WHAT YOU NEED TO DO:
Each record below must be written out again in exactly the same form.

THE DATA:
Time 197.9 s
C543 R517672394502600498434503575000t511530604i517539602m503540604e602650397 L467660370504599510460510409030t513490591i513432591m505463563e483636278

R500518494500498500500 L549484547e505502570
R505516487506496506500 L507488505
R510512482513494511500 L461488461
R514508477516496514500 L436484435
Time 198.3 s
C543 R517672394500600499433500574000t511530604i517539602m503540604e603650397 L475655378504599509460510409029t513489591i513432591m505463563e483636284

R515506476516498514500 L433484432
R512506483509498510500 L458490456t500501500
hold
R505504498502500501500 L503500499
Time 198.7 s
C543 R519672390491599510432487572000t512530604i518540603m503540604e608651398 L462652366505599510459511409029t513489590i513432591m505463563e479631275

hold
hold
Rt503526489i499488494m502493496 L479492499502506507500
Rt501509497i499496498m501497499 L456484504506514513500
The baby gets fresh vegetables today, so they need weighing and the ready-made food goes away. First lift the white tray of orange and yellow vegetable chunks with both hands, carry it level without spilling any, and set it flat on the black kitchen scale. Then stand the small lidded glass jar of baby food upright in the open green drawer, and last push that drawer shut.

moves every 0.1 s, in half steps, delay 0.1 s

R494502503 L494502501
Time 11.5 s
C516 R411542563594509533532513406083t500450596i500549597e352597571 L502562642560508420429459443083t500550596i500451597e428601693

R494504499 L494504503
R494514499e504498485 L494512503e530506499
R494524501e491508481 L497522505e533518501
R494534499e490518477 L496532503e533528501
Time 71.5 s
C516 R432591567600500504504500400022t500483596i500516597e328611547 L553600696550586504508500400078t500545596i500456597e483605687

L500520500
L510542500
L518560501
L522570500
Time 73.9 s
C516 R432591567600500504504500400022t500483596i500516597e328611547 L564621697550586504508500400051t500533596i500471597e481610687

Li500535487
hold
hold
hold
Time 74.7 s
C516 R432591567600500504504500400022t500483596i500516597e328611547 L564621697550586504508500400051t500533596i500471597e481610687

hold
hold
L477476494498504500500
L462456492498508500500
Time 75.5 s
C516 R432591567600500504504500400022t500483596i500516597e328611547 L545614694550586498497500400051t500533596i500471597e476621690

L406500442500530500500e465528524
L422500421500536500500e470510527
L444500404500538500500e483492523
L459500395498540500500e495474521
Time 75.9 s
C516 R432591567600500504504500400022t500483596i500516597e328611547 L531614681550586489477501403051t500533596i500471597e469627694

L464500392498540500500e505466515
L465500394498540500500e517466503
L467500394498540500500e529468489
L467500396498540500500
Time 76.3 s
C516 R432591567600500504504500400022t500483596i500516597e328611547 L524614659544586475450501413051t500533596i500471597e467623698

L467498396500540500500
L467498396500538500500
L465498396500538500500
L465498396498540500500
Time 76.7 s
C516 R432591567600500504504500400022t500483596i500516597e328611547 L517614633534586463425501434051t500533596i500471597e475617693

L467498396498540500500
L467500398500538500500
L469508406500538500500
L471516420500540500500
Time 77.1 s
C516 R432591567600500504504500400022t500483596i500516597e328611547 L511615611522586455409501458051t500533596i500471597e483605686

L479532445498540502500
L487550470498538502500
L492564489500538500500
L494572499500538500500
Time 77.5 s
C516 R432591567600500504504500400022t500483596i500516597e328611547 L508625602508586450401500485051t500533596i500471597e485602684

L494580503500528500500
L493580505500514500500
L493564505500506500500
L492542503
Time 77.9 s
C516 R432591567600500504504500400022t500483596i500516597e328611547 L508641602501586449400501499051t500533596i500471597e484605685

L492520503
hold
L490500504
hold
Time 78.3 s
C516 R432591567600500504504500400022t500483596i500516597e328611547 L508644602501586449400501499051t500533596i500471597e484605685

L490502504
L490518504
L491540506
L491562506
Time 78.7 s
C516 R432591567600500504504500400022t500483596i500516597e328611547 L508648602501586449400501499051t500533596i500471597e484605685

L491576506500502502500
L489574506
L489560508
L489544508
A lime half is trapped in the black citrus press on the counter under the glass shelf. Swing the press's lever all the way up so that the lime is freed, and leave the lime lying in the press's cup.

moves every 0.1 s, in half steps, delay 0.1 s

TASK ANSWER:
Time 197.9 s
C543 R517672394502600498434503575000t511530604i517539602m503540604e602650397 L467660370504599510460510409030t513490591i513432591m505463563e483636278

R500518494500498500500 L549484547e505502570
R505516487506496506500 L507488505
R510512482513494511500 L461488461
R514508477516496514500 L436484435
Time 198.3 s
C543 R517672394500600499433500574000t511530604i517539602m503540604e603650397 L475655378504599509460510409029t513489591i513432591m505463563e483636284

R515506476516498514500 L433484432
R512506483509498510500 L458490456t500501500
hold
R505504498502500501500 L503500499
Time 198.7 s
C543 R519672390491599510432487572000t512530604i518540603m503540604e608651398 L462652366505599510459511409029t513489590i513432591m505463563e479631275

hold
hold
Rt503526489i499488494m502493496 L479492499502506507500
Rt501509497i499496498m501497499 L456484504506514513500
The baby gets fresh vegetables today, so they need weighing and the ready-made food goes away. First lift the white tray of orange and yellow vegetable chunks with both hands, carry it level without spilling any, and set it flat on the black kitchen scale. Then stand the small lidded glass jar of baby food upright in the open green drawer, and last push that drawer shut.

moves every 0.1 s, in half steps, delay 0.1 s

R494502503 L494502501
Time 11.5 s
C516 R411542563594509533532513406083t500450596i500549597e352597571 L502562642560508420429459443083t500550596i500451597e428601693

R494504499 L494504503
R494514499e504498485 L494512503e530506499
R494524501e491508481 L497522505e533518501
R494534499e490518477 L496532503e533528501
Time 71.5 s
C516 R432591567600500504504500400022t500483596i500516597e328611547 L553600696550586504508500400078t500545596i500456597e483605687

L500520500
L510542500
L518560501
L522570500
Time 73.9 s
C516 R432591567600500504504500400022t500483596i500516597e328611547 L564621697550586504508500400051t500533596i500471597e481610687

Li500535487
hold
hold
hold
Time 74.7 s
C516 R432591567600500504504500400022t500483596i500516597e328611547 L564621697550586504508500400051t500533596i500471597e481610687

hold
hold
L477476494498504500500
L462456492498508500500
Time 75.5 s
C516 R432591567600500504504500400022t500483596i500516597e328611547 L545614694550586498497500400051t500533596i500471597e476621690

L406500442500530500500e465528524
L422500421500536500500e470510527
L444500404500538500500e483492523
L459500395498540500500e495474521
Time 75.9 s
C516 R432591567600500504504500400022t500483596i500516597e328611547 L531614681550586489477501403051t500533596i500471597e469627694

L464500392498540500500e505466515
L465500394498540500500e517466503
L467500394498540500500e529468489
L467500396498540500500
Time 76.3 s
C516 R432591567600500504504500400022t500483596i500516597e328611547 L524614659544586475450501413051t500533596i500471597e467623698

L467498396500540500500
L467498396500538500500
L465498396500538500500
L465498396498540500500
Time 76.7 s
C516 R432591567600500504504500400022t500483596i500516597e328611547 L517614633534586463425501434051t500533596i500471597e475617693

L467498396498540500500
L467500398500538500500
L469508406500538500500
L471516420500540500500
Time 77.1 s
C516 R432591567600500504504500400022t500483596i500516597e328611547 L511615611522586455409501458051t500533596i500471597e483605686

L479532445498540502500
L487550470498538502500
L492564489500538500500
L494572499500538500500
Time 77.5 s
C516 R432591567600500504504500400022t500483596i500516597e328611547 L508625602508586450401500485051t500533596i500471597e485602684

L494580503500528500500
L493580505500514500500
L493564505500506500500
L492542503
Time 77.9 s
C516 R432591567600500504504500400022t500483596i500516597e328611547 L508641602501586449400501499051t500533596i500471597e484605685

L492520503
hold
L490500504
hold
Time 78.3 s
C516 R432591567600500504504500400022t500483596i500516597e328611547 L508644602501586449400501499051t500533596i500471597e484605685

L490502504
L490518504
L491540506
L491562506
Time 78.7 s
C516 R432591567600500504504500400022t500483596i500516597e328611547 L508648602501586449400501499051t500533596i500471597e484605685

L491576506500502502500
L489574506
L489560508
L489544508
A lime half is trapped in the black citrus press on the counter under the glass shelf. Swing the press's lever all the way up so that the lime is freed, and leave the lime lying in the press's cup.

moves every 0.1 s, in half steps, delay 0.1 s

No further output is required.